Smile Politely

A reasoned response to American Idol

I realize there are some places you won’t be willing to go with me, and American Idol might be one of those places. Admit it. If you don’t watch it, you’re about to stop reading this, which is what I would do if I were reading someone about to give an impassioned plea for CSI or Two and a Half Men (I have never been able to get on board with a single CBS offering outside of sports coverage and occasionally 60 Minutes).

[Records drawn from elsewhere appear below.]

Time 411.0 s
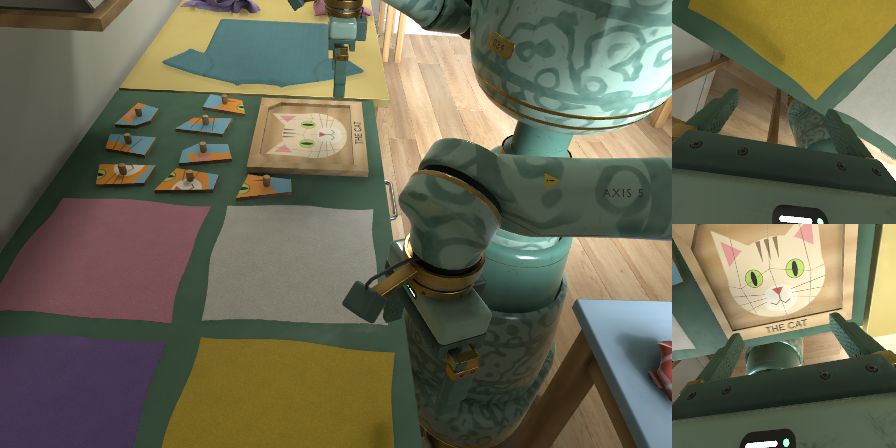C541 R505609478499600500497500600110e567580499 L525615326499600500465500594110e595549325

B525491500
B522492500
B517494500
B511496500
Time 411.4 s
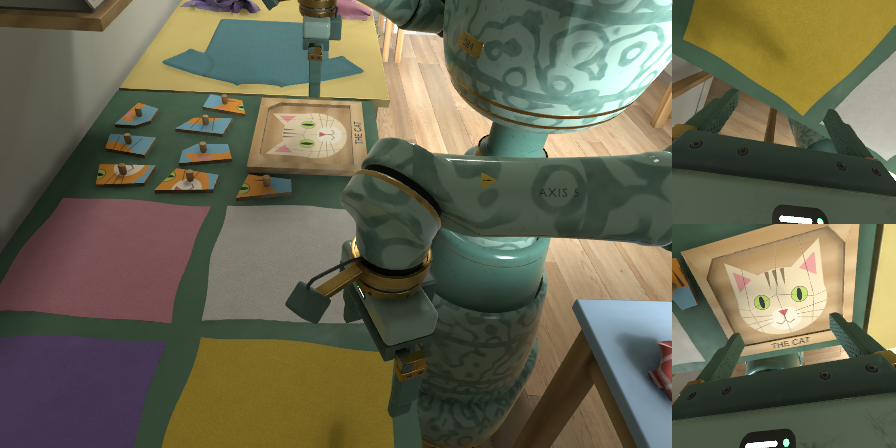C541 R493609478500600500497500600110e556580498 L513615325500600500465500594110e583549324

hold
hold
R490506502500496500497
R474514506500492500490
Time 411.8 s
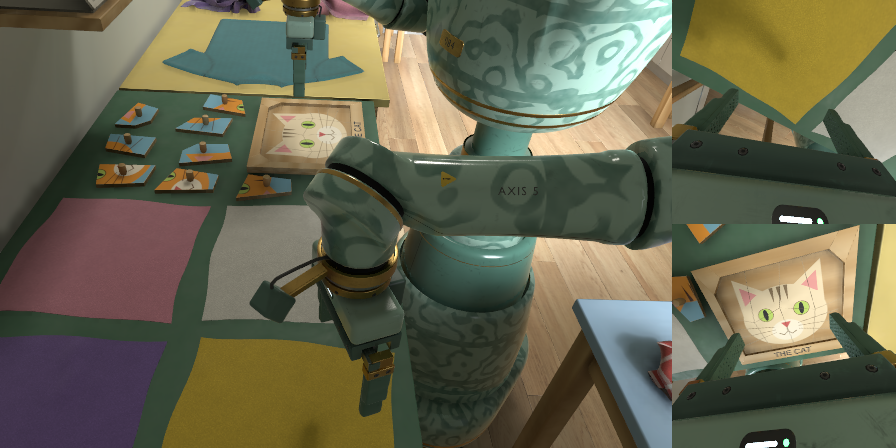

There are some TV shows that you’re either into or you’re not, and if you’re an avid TV watcher, you’re bound to develop opinions about the TV-watching tastes of other people. An example: my mother, like a lot of people, loved Star Trek: The Next Generation with a passion. In its mid-’90s syndicated heyday, she watched it all the time, she discussed its plot points and tried to get the rest of the family into it. And I’ll tell you now, for The Borg alone, it was an excellent sci-fi show, well-acted, well-written, not as depressing-looking as the original Star Trek. But the mere mention of Star Trek: The Next Generation probably put all sorts of stereotypical images in your head about the type of person who would actively choose to watch the syndicated 10 p.m. airing of the show every night. The thought process, the private moment one turns the channel to the station, watching the credits, staying tuned for scenes from next week! One person’s passion is another person’s weird habit.

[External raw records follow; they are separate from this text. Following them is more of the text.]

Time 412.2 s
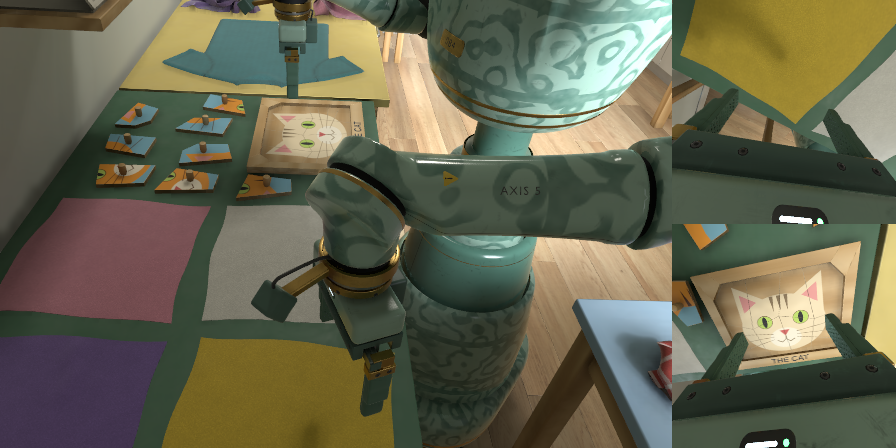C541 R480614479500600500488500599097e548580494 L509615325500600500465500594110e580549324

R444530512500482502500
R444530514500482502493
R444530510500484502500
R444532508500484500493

So if I say, “I watch American Idol, you should too,” and your initial reaction is disdainful (for all the appropriate reasons, up to and including, American Idol is cheesy, manipulative, fake, and trite), let me offer you this reasoned response:

  1. SONGS: Simply put, everyone loves songs. I love songs. I love watching people sing songs. I love watching people sing songs in all the canned ways the judges on American Idol love it. “You made it your own,” “you could sing the phonebook,” “you were off the hook,” etc. No one can argue with songs, and sometimes, the sadsack contestants on the show sing really good songs really well. I’m not lying about this. Contestant Matt Giraud sang “Who’s Lovin’ You” this past week, and he, um, blew it out the box, and it reminded me how much I absolutely love the Jackson 5 version of that song (initially introduced to me when I was little on some Jackson 5 Greatest Hits record owned by the afore-mentioned Jean-Luc-Picard-loving mother, so her tastes are somewhat reliable), which I have promptly listened to 57 times since last Wednesday. It was a total win-win, because I listened to an awesome song all week, and Giraud made it to the Top 12, excuse me, Top 13 (scripted American Idol shocker!). We’re both happy. And I’ll admit, for every awesome song, there’s someone singing “Don’t Let the Sun Go Down on Me.” That’s when you fold your laundry or check to see if it’s gonna rain tomorrow. American Idol satisfies your need for songs and allows you to multitask.
  1. REALITY SHOW BS: Reality shows are popular for a reason, even if you’re not into them. The backstory, the idea that at least some of these people had a life somewhat similar to yours and mine before they entered the public consciousness in this way is fascinating. It’s a whole new breed of celebrity, and a viable career option for people who have some interest in the performing arts. Some reality shows handle and manipulate this reality better than others (see all the Bravo shows and probably Survivor and The Amazing Race, but I don’t really watch CBS shows). American Idol is not one of them. The show has been on for almost a decade, the production values are high, and the people in charge know what storylines work. Contestants’ stories are horribly mangled and managed, and part of me sees the reason for it — a lot of money changes hands every night American Idol is on, and certain things need to get said. I can generally handle the nefariousness of that, though it can seem hellishly evil when you’ve watched the show for the third night in a row. That said, I sure as hell couldn’t get up and sing a song and banter live on TV, and some of those kids have great backstories that sell Coke and play well in 30-second clips. Someone has diabetes or was on welfare or is a single mother with a baby daughter (American Idol loves the single mothers with baby daughters), etc. And now they’re living out their dream! And they get more polished as the weeks go on. And sometimes they blow songs out the box! I’m not arguing that it’s anything more than basic immensely appealing underdog stuff. It’s okay and heartening to care about some of the contestants. I promise.
  1. IMMEDIACY: Funny, sad, exalting, weird, uncomfortable, the show is on live twice a week (three times early in the season), viewers are supposedly responsible for who stays and who goes (I won’t lie, I’ve called and voted for Anoop … and Carly Smithson … and Latoya … and Elliot Yamin … multiple times), the judges offer immediate and unintelligible critiques that supposedly sway viewer votes, and someone gets kicked off the show every week. It’s a tiny bit exciting in its immediate gratification. (It would take a dissertation to discuss the American Idol judges, so I’ll just assume media saturation has given you some idea of what Paula Abdul, Randy Jackson, and Simon Cowell do and say. There’s also a new judge this year, Kara, who was supposed to up the rationality of the panel, but thus far, I’m not so sure.)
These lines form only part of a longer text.